Archeologen schrijven de megalithische bouwwerken toe aan de volkjes die sporen van hun cultuur in de directe omgeving hebben achtergelaten. Zo neemt men aan dat onze eigen hunebedden zijn opgericht door het trechterbekervolk, verwijzend naar de typische trechtervormige bekers die men in de omgeving vond, en Skara Brae en Newgrange wordt toegeschreven aan de Grooved Ware people, inderdaad, naar het gegroefde aardewerk dat daar werd gevonden. Onderzoek naar de bouwwerken toont aan dat de meeste precies zijn gericht op de zomer of winter zonnewende of zelfs een oriëntatie hebben op de omloop van de planeet Venus. Maar buiten dat; op veel van de megalithische bouwwerken zijn inscripties te zien. Golvende lijnen, spiralen en rechte lijnen. En natuurlijk bestaan er over de betekenis van die inscripties vele interpretaties. De klassieke archeologie ging er aanvankelijk vanuit dat het om primitieve decoraties ging. Later kwamen er andere ideeën uiteenlopend van sterrenkaarten tot occulte formules. De interpretatie die Reinoud de Jonge aan de inscripties geeft wijkt daar flink van af en is in ieder geval verbluffend.
( Megalieten )
De visie van De Jonge.
In een Frontier Magazine uit 2001 komt de Jonge uitgebreid aan het woord en om zijn visie te verduidelijken zei hij over de inscripties het volgende;” het meest kenmerkende monument uit de Megalithische periode is het ‘ganggraf’.Een kerk heeft in onze cultuur altijd centraal gestaan. Misschien dat je alleen daarom al kunt speculeren dat de ganggraven een combinatie van (voor-christelijke) kerken en kerkhoven waren. Een wezenlijk kenmerk van de al die ganggraven is dat de belangrijkste grafkamers daarin altijd op het westen gericht zijn, terwijl de ingang op het oosten ligt. Bovendien zijn al deze monumenten te vinden langs de kust van West Europa en West Afrika. Daaruit kan volgens mij geconcludeerd worden dat het eigenlijk gaat om een soort zendingskerken ter verspreiding van het geloof van de bouwers van de monumenten”.

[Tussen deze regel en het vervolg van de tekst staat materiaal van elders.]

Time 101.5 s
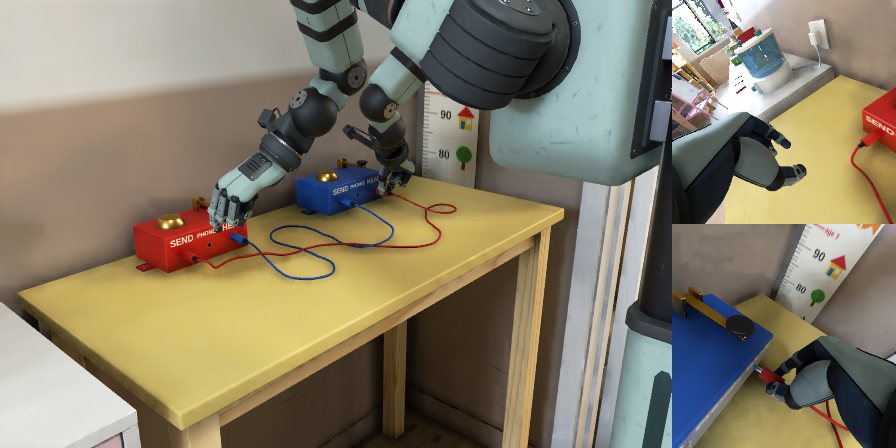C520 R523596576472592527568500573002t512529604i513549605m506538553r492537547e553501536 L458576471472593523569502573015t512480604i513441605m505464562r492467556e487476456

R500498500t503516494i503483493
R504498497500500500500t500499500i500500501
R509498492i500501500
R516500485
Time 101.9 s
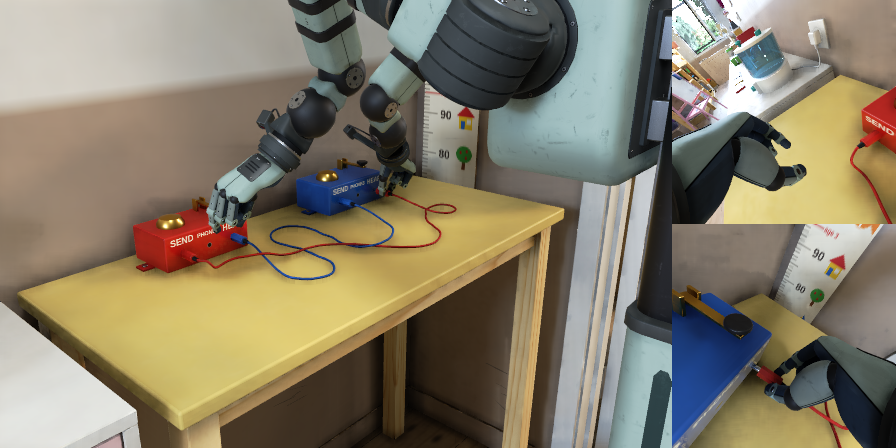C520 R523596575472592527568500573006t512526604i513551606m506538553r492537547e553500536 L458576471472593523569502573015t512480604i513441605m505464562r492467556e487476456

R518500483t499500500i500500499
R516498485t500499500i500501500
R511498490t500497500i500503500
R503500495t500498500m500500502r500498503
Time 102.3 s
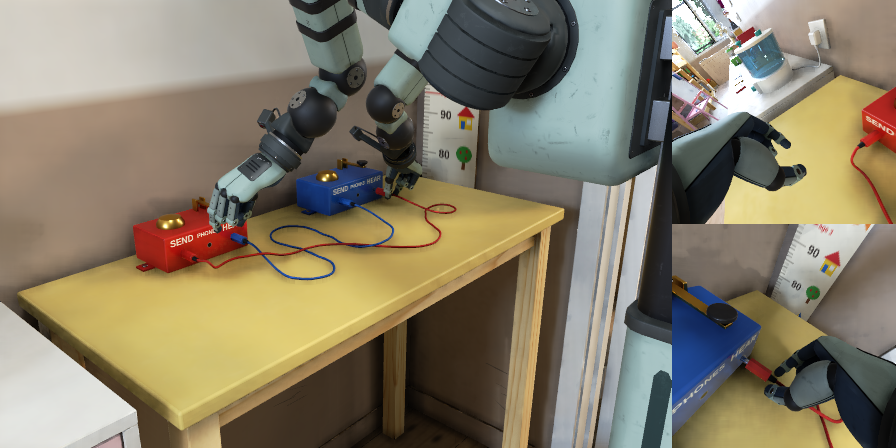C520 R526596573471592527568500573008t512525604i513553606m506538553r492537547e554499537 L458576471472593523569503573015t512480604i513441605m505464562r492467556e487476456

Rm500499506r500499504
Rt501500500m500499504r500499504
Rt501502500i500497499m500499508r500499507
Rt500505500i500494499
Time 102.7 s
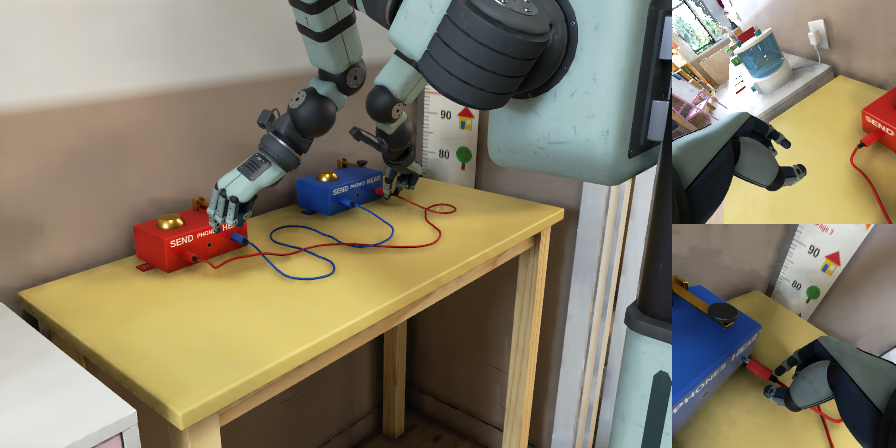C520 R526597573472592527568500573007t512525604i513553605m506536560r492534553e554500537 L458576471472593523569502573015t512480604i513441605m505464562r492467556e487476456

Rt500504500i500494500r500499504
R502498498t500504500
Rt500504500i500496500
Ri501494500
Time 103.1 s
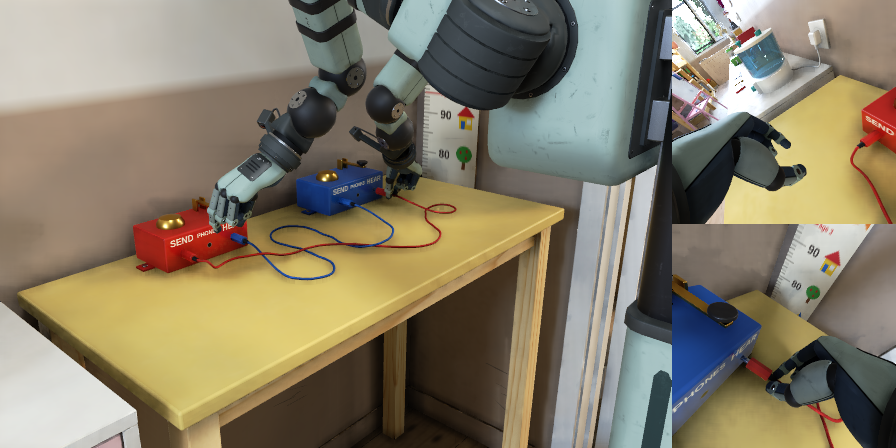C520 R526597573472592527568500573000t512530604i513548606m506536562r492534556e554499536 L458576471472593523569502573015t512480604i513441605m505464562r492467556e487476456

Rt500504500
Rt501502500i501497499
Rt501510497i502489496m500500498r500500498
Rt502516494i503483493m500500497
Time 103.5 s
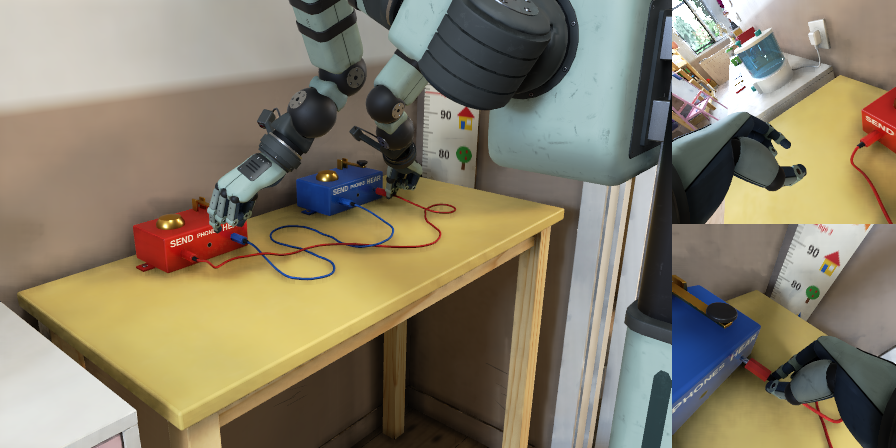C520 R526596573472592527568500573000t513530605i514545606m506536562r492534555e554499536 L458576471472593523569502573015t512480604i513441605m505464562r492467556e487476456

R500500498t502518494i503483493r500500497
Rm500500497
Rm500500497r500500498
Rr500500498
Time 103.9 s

(Zendingskerken of niet de megalietenbouwers waren gek op bouwen, alleen al in Groot Brittannië zijn er meer dan 40.000 geregistreerde megalithische bouwwerken. FsC)
Fig.1. Gestileerde tekening in rode oker op een menhir van Sallas, Orense, Noord Portugal, ca. 2300 v. Chr. Bovenaan de Zuidelijke oversteek van de Atlantische oceaan (met wind en stroming in de rug) vanaf de westkust van Afrika (Kaap Verdische Eilanden, rechts) naar de noordoost punt van Zuid-Amerika, links). De verticale lijn halverwege wijst naar de magnetische noordpool (ca.10 NNW), omdat men op het kompas vaart. De golflijn laat zien dat het water nu helemaal bekend is tot de overkant van de oceaan (links), wat maar 10 ‘breedtegraden’(=1111 km) naar het westen is.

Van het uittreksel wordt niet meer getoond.